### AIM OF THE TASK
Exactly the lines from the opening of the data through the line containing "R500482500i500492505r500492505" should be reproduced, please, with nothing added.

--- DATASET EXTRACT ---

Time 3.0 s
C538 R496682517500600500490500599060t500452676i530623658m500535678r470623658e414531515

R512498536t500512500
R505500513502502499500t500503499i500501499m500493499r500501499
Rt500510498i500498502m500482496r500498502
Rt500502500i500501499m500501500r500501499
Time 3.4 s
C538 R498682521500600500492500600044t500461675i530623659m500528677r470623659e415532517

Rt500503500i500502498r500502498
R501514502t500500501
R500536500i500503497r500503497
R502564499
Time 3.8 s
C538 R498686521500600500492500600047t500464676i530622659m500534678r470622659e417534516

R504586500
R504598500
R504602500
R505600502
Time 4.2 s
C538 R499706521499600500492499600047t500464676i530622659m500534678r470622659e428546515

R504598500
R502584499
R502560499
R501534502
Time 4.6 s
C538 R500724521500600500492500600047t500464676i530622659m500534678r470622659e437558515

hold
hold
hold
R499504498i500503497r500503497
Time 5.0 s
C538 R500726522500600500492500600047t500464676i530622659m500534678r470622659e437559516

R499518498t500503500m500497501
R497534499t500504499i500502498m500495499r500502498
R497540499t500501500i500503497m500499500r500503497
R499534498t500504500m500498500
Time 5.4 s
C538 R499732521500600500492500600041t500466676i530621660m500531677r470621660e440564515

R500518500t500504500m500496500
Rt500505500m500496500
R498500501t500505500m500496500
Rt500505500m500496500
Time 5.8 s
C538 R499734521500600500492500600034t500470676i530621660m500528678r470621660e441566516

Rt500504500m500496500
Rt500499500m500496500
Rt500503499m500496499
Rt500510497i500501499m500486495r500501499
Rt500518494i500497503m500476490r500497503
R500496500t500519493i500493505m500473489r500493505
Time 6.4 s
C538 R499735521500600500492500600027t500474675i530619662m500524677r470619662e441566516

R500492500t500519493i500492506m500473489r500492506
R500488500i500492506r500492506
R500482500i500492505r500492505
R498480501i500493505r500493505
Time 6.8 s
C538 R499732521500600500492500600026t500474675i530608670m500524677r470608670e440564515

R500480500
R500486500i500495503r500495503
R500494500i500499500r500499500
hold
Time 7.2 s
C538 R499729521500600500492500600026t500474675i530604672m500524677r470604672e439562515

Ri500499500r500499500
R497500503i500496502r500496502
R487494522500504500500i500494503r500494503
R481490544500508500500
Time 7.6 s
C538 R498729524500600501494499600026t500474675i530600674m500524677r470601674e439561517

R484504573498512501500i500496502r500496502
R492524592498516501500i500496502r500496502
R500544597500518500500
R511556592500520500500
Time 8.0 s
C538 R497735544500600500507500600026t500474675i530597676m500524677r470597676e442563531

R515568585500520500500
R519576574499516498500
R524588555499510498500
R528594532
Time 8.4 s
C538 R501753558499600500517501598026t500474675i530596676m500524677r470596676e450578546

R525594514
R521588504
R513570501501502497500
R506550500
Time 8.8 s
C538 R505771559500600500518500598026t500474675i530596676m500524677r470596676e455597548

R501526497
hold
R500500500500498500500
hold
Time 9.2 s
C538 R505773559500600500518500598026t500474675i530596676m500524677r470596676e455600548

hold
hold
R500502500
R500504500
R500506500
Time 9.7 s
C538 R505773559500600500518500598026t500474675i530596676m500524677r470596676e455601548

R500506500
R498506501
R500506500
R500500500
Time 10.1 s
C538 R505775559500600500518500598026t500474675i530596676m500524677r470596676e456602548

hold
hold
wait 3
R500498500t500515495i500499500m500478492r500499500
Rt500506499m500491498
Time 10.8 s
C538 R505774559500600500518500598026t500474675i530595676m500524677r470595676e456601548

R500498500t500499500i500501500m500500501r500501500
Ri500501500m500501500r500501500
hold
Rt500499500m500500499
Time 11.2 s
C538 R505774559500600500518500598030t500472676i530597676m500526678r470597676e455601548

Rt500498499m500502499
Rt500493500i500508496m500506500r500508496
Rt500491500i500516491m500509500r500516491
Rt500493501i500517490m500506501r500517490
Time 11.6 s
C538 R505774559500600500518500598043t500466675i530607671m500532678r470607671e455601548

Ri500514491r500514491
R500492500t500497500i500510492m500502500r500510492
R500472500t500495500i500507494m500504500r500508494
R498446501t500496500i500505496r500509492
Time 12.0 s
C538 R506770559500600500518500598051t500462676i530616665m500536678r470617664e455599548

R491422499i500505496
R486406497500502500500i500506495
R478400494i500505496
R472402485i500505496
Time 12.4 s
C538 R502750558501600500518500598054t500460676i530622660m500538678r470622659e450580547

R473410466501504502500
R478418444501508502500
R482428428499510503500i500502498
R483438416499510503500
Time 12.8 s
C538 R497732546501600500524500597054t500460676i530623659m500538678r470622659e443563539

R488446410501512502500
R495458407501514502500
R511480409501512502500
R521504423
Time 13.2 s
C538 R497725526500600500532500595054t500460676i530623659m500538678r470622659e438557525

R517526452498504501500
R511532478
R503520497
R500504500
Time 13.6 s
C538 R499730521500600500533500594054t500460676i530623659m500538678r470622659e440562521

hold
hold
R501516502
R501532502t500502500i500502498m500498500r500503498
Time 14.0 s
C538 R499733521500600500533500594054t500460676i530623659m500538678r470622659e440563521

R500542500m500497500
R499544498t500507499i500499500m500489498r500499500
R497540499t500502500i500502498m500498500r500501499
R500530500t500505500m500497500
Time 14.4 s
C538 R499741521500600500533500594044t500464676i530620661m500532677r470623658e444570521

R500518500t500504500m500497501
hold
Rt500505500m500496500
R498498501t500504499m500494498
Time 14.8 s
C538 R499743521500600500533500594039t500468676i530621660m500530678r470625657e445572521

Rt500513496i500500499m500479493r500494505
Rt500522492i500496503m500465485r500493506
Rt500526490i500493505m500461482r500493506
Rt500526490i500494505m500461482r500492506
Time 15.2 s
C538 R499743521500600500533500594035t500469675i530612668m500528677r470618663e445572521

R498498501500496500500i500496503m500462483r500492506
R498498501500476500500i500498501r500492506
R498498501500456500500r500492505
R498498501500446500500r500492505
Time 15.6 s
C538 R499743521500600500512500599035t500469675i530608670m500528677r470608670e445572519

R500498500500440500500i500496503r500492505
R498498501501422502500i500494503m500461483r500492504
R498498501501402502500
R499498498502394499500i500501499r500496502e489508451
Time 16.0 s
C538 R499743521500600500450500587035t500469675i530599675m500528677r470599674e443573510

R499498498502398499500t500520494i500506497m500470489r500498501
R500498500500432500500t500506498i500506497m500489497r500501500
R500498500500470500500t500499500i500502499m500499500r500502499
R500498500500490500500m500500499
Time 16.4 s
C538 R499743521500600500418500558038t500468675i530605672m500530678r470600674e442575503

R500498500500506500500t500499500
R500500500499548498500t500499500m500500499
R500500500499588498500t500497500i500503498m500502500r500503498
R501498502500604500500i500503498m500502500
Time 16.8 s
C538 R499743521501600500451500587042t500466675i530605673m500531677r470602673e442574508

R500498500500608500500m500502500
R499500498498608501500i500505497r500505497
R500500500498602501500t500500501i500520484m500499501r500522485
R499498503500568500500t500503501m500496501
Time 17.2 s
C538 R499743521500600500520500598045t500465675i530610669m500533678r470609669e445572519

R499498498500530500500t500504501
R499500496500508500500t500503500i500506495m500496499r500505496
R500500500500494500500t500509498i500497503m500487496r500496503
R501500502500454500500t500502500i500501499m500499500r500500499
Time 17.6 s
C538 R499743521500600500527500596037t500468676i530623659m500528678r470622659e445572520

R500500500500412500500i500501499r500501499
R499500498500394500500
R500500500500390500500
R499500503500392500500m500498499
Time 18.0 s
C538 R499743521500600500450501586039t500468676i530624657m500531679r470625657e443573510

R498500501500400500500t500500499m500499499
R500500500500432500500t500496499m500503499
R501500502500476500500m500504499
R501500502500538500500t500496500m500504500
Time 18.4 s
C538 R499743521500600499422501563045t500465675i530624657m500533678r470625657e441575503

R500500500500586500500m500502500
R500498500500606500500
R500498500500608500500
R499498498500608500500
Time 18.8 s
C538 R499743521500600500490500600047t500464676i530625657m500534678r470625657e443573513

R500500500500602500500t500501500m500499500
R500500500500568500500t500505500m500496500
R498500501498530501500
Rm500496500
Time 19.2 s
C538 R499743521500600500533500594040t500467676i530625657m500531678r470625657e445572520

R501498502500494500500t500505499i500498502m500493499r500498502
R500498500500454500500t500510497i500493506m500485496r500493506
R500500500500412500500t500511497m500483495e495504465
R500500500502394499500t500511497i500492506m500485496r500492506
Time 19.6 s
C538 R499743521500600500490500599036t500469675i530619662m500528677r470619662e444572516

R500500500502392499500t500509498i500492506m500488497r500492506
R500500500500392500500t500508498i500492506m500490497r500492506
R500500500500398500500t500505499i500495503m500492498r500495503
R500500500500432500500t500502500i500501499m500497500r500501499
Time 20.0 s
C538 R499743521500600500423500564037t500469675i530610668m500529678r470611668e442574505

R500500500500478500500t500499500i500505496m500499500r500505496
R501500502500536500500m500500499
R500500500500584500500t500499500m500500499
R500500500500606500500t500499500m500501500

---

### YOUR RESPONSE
Time 3.0 s
C538 R496682517500600500490500599060t500452676i530623658m500535678r470623658e414531515

R512498536t500512500
R505500513502502499500t500503499i500501499m500493499r500501499
Rt500510498i500498502m500482496r500498502
Rt500502500i500501499m500501500r500501499
Time 3.4 s
C538 R498682521500600500492500600044t500461675i530623659m500528677r470623659e415532517

Rt500503500i500502498r500502498
R501514502t500500501
R500536500i500503497r500503497
R502564499
Time 3.8 s
C538 R498686521500600500492500600047t500464676i530622659m500534678r470622659e417534516

R504586500
R504598500
R504602500
R505600502
Time 4.2 s
C538 R499706521499600500492499600047t500464676i530622659m500534678r470622659e428546515

R504598500
R502584499
R502560499
R501534502
Time 4.6 s
C538 R500724521500600500492500600047t500464676i530622659m500534678r470622659e437558515

hold
hold
hold
R499504498i500503497r500503497
Time 5.0 s
C538 R500726522500600500492500600047t500464676i530622659m500534678r470622659e437559516

R499518498t500503500m500497501
R497534499t500504499i500502498m500495499r500502498
R497540499t500501500i500503497m500499500r500503497
R499534498t500504500m500498500
Time 5.4 s
C538 R499732521500600500492500600041t500466676i530621660m500531677r470621660e440564515

R500518500t500504500m500496500
Rt500505500m500496500
R498500501t500505500m500496500
Rt500505500m500496500
Time 5.8 s
C538 R499734521500600500492500600034t500470676i530621660m500528678r470621660e441566516

Rt500504500m500496500
Rt500499500m500496500
Rt500503499m500496499
Rt500510497i500501499m500486495r500501499
Rt500518494i500497503m500476490r500497503
R500496500t500519493i500493505m500473489r500493505
Time 6.4 s
C538 R499735521500600500492500600027t500474675i530619662m500524677r470619662e441566516

R500492500t500519493i500492506m500473489r500492506
R500488500i500492506r500492506
R500482500i500492505r500492505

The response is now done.